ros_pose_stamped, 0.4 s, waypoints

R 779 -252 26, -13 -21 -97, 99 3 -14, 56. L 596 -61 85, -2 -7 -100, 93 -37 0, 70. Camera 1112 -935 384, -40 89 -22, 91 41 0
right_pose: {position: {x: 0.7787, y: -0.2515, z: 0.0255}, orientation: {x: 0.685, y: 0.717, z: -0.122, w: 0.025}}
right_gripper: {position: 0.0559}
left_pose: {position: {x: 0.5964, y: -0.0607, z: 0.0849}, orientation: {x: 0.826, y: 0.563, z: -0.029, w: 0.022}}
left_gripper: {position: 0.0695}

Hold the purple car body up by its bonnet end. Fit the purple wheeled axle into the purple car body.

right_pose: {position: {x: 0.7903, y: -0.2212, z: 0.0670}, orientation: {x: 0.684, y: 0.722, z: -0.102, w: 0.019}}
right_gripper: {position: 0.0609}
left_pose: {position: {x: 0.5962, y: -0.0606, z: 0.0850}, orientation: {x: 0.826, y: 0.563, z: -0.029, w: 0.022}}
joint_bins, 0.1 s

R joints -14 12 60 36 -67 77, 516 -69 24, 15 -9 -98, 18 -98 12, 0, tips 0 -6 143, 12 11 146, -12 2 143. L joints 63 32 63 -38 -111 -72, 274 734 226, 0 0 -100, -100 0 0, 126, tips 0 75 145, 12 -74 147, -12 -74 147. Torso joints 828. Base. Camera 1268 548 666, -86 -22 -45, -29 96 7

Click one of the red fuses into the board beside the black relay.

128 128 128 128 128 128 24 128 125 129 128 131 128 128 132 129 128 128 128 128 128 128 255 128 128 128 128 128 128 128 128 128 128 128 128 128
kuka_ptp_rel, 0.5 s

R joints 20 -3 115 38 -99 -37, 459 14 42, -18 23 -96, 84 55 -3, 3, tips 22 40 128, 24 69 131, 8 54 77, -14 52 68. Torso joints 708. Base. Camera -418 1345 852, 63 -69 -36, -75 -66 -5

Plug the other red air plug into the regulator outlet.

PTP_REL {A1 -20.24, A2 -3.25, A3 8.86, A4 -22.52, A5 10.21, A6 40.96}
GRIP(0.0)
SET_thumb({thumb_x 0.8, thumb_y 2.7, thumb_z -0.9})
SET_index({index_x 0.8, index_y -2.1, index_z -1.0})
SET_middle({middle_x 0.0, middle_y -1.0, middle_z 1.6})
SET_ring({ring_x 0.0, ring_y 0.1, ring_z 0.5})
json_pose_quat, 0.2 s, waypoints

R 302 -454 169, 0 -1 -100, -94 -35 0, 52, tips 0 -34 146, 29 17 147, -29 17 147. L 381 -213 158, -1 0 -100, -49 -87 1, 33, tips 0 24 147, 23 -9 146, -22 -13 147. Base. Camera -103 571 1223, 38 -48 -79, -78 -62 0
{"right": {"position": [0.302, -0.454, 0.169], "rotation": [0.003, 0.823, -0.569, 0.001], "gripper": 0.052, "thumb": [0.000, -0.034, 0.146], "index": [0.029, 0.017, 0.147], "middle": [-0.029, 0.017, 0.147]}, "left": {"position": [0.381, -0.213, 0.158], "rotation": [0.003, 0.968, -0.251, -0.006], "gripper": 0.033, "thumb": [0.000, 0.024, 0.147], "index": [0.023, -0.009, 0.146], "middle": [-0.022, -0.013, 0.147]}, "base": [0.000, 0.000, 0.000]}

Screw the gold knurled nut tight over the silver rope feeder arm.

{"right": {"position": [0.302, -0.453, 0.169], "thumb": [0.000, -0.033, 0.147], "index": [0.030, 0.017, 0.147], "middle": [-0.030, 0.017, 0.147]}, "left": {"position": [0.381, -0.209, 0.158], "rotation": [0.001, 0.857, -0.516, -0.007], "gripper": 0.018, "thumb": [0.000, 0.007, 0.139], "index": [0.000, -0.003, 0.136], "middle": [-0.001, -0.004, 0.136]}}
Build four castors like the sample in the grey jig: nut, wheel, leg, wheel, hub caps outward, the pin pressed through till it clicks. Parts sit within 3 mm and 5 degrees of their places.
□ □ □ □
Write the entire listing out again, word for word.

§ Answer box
ros_pose_stamped, 0.4 s, waypoints

R 779 -252 26, -13 -21 -97, 99 3 -14, 56. L 596 -61 85, -2 -7 -100, 93 -37 0, 70. Camera 1112 -935 384, -40 89 -22, 91 41 0
right_pose: {position: {x: 0.7787, y: -0.2515, z: 0.0255}, orientation: {x: 0.685, y: 0.717, z: -0.122, w: 0.025}}
right_gripper: {position: 0.0559}
left_pose: {position: {x: 0.5964, y: -0.0607, z: 0.0849}, orientation: {x: 0.826, y: 0.563, z: -0.029, w: 0.022}}
left_gripper: {position: 0.0695}

Hold the purple car body up by its bonnet end. Fit the purple wheeled axle into the purple car body.

right_pose: {position: {x: 0.7903, y: -0.2212, z: 0.0670}, orientation: {x: 0.684, y: 0.722, z: -0.102, w: 0.019}}
right_gripper: {position: 0.0609}
left_pose: {position: {x: 0.5962, y: -0.0606, z: 0.0850}, orientation: {x: 0.826, y: 0.563, z: -0.029, w: 0.022}}
joint_bins, 0.1 s

R joints -14 12 60 36 -67 77, 516 -69 24, 15 -9 -98, 18 -98 12, 0, tips 0 -6 143, 12 11 146, -12 2 143. L joints 63 32 63 -38 -111 -72, 274 734 226, 0 0 -100, -100 0 0, 126, tips 0 75 145, 12 -74 147, -12 -74 147. Torso joints 828. Base. Camera 1268 548 666, -86 -22 -45, -29 96 7

Click one of the red fuses into the board beside the black relay.

128 128 128 128 128 128 24 128 125 129 128 131 128 128 132 129 128 128 128 128 128 128 255 128 128 128 128 128 128 128 128 128 128 128 128 128
kuka_ptp_rel, 0.5 s

R joints 20 -3 115 38 -99 -37, 459 14 42, -18 23 -96, 84 55 -3, 3, tips 22 40 128, 24 69 131, 8 54 77, -14 52 68. Torso joints 708. Base. Camera -418 1345 852, 63 -69 -36, -75 -66 -5

Plug the other red air plug into the regulator outlet.

PTP_REL {A1 -20.24, A2 -3.25, A3 8.86, A4 -22.52, A5 10.21, A6 40.96}
GRIP(0.0)
SET_thumb({thumb_x 0.8, thumb_y 2.7, thumb_z -0.9})
SET_index({index_x 0.8, index_y -2.1, index_z -1.0})
SET_middle({middle_x 0.0, middle_y -1.0, middle_z 1.6})
SET_ring({ring_x 0.0, ring_y 0.1, ring_z 0.5})
json_pose_quat, 0.2 s, waypoints

R 302 -454 169, 0 -1 -100, -94 -35 0, 52, tips 0 -34 146, 29 17 147, -29 17 147. L 381 -213 158, -1 0 -100, -49 -87 1, 33, tips 0 24 147, 23 -9 146, -22 -13 147. Base. Camera -103 571 1223, 38 -48 -79, -78 -62 0
{"right": {"position": [0.302, -0.454, 0.169], "rotation": [0.003, 0.823, -0.569, 0.001], "gripper": 0.052, "thumb": [0.000, -0.034, 0.146], "index": [0.029, 0.017, 0.147], "middle": [-0.029, 0.017, 0.147]}, "left": {"position": [0.381, -0.213, 0.158], "rotation": [0.003, 0.968, -0.251, -0.006], "gripper": 0.033, "thumb": [0.000, 0.024, 0.147], "index": [0.023, -0.009, 0.146], "middle": [-0.022, -0.013, 0.147]}, "base": [0.000, 0.000, 0.000]}

Screw the gold knurled nut tight over the silver rope feeder arm.

{"right": {"position": [0.302, -0.453, 0.169], "thumb": [0.000, -0.033, 0.147], "index": [0.030, 0.017, 0.147], "middle": [-0.030, 0.017, 0.147]}, "left": {"position": [0.381, -0.209, 0.158], "rotation": [0.001, 0.857, -0.516, -0.007], "gripper": 0.018, "thumb": [0.000, 0.007, 0.139], "index": [0.000, -0.003, 0.136], "middle": [-0.001, -0.004, 0.136]}}
Build four castors like the sample in the grey jig: nut, wheel, leg, wheel, hub caps outward, the pin pressed through till it clicks. Parts sit within 3 mm and 5 degrees of their places.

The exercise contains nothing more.